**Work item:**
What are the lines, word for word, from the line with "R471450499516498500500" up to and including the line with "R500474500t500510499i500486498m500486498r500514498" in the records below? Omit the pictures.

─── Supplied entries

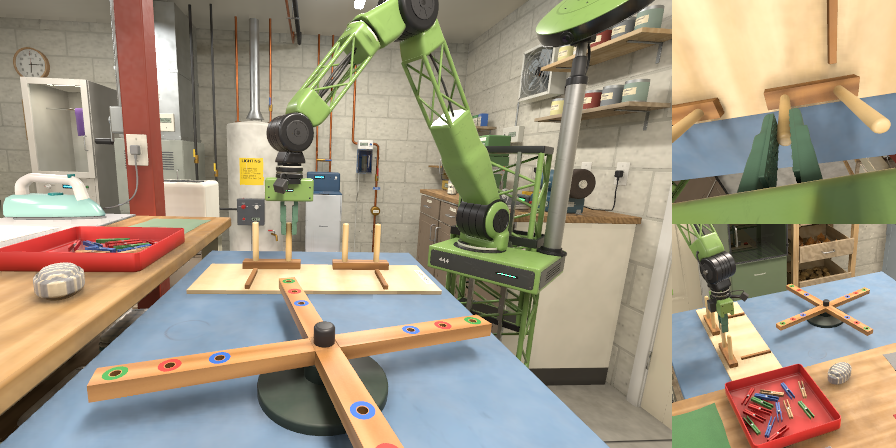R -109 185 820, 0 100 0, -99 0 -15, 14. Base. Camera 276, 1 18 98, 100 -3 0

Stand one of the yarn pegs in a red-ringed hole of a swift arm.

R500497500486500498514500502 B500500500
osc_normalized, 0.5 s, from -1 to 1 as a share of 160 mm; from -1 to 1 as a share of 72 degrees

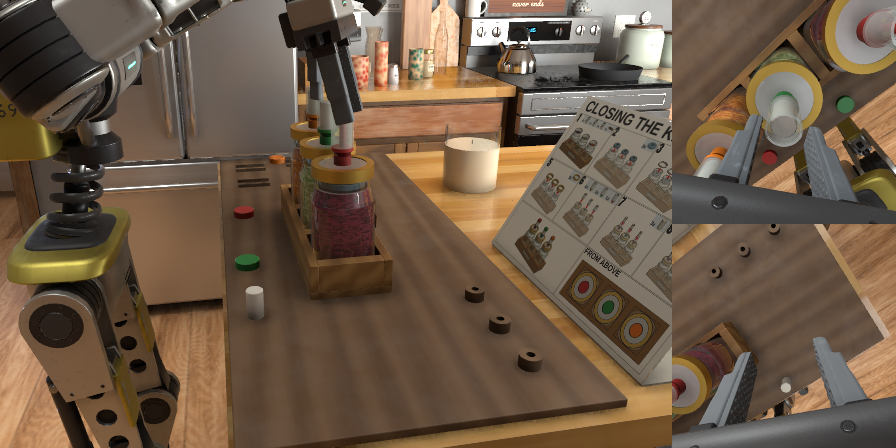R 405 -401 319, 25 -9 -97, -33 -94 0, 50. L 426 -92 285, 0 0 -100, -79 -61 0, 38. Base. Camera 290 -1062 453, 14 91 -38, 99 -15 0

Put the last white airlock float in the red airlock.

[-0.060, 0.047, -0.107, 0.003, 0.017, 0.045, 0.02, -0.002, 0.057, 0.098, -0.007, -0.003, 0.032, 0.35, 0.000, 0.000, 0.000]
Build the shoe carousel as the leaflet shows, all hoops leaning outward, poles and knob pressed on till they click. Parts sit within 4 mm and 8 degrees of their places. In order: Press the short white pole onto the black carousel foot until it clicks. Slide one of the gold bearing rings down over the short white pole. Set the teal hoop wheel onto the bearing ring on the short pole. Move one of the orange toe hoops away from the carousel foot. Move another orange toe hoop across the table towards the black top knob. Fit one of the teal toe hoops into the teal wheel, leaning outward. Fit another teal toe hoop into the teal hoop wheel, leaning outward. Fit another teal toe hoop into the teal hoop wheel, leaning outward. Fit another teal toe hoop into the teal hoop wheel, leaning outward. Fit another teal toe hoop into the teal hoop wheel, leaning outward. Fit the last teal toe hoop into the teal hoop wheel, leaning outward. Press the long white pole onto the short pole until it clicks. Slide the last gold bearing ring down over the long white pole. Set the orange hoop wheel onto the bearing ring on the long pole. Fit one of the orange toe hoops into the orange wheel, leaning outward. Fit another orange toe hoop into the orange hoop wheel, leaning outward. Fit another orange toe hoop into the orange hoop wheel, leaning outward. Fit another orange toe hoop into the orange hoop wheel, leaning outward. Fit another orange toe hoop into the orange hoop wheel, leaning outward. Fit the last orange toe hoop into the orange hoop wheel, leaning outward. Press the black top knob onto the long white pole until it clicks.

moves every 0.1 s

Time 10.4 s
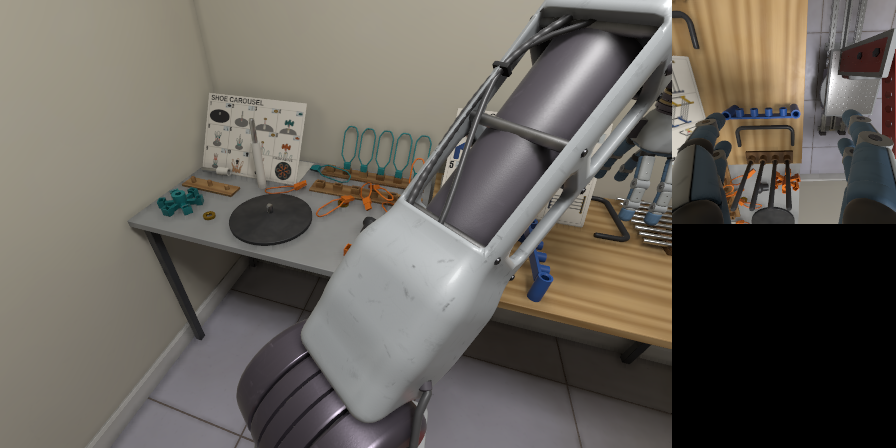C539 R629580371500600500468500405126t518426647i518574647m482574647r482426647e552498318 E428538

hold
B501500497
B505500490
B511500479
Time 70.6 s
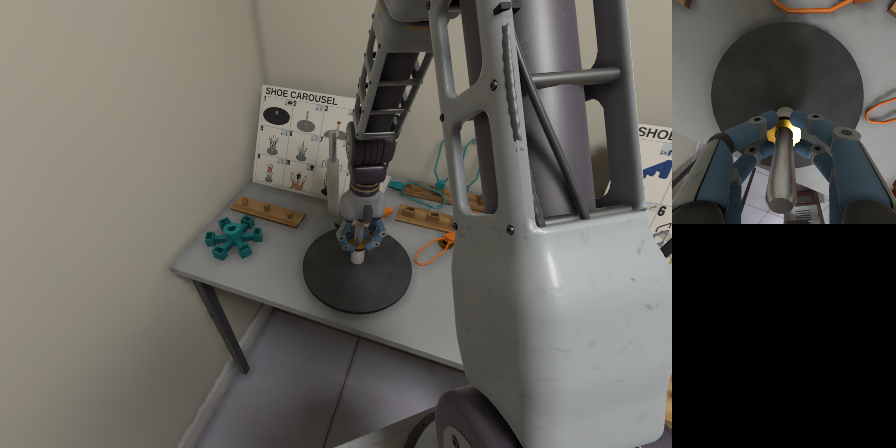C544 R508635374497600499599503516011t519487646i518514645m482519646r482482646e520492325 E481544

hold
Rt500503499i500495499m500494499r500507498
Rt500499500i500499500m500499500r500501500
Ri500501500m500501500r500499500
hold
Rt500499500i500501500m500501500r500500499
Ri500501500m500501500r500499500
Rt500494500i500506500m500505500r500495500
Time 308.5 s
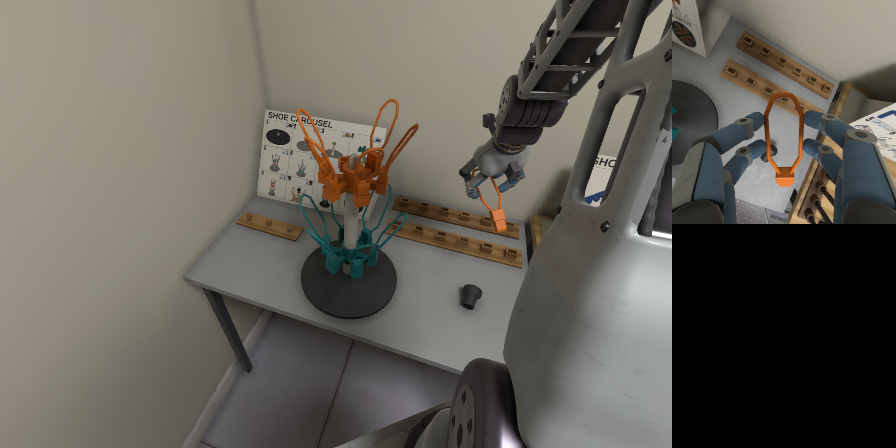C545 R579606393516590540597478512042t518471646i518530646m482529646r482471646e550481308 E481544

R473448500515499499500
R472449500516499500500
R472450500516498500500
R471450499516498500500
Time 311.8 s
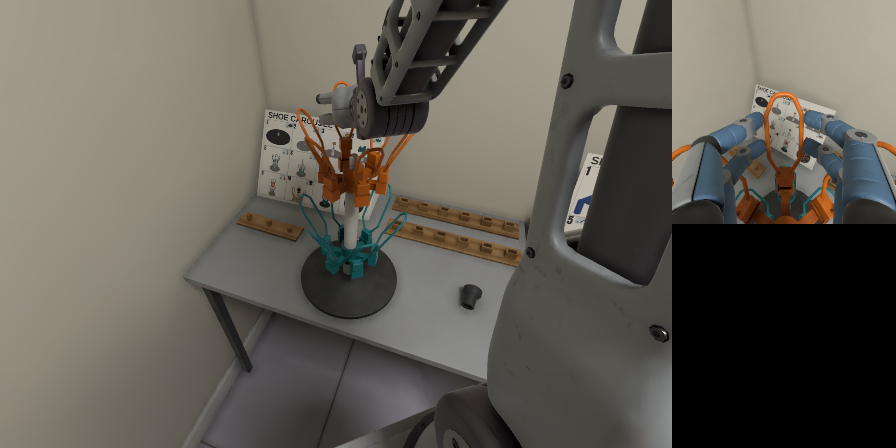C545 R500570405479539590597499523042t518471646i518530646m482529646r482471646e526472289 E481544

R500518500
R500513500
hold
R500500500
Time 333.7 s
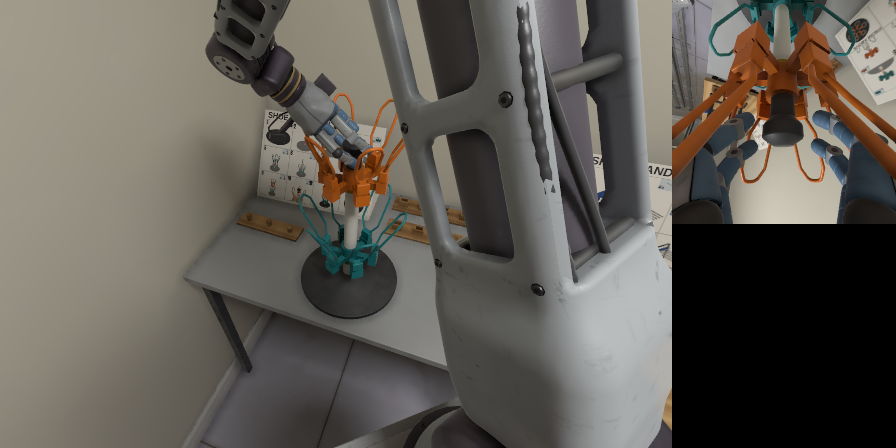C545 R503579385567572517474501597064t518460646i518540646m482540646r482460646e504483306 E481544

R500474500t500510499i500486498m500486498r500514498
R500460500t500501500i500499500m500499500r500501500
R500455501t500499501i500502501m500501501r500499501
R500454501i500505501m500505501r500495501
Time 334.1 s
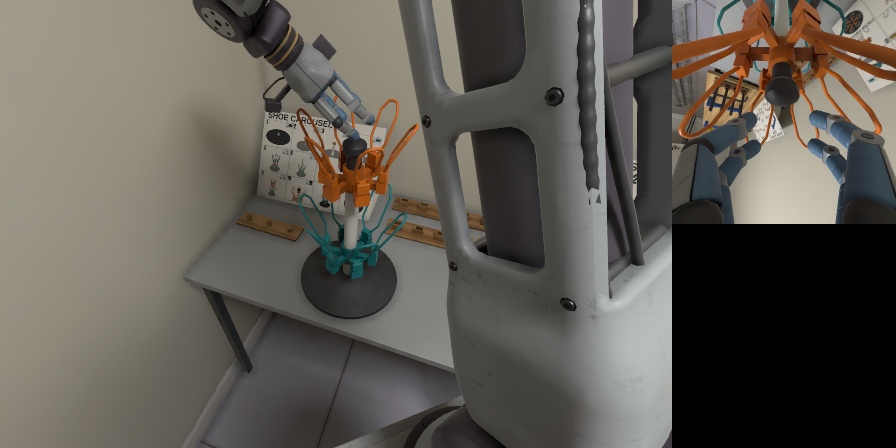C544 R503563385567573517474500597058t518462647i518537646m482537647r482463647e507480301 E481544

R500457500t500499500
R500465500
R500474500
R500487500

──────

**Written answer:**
R471450499516498500500
Time 311.8 s
C545 R500570405479539590597499523042t518471646i518530646m482529646r482471646e526472289 E481544

R500518500
R500513500
hold
R500500500
Time 333.7 s
C545 R503579385567572517474501597064t518460646i518540646m482540646r482460646e504483306 E481544

R500474500t500510499i500486498m500486498r500514498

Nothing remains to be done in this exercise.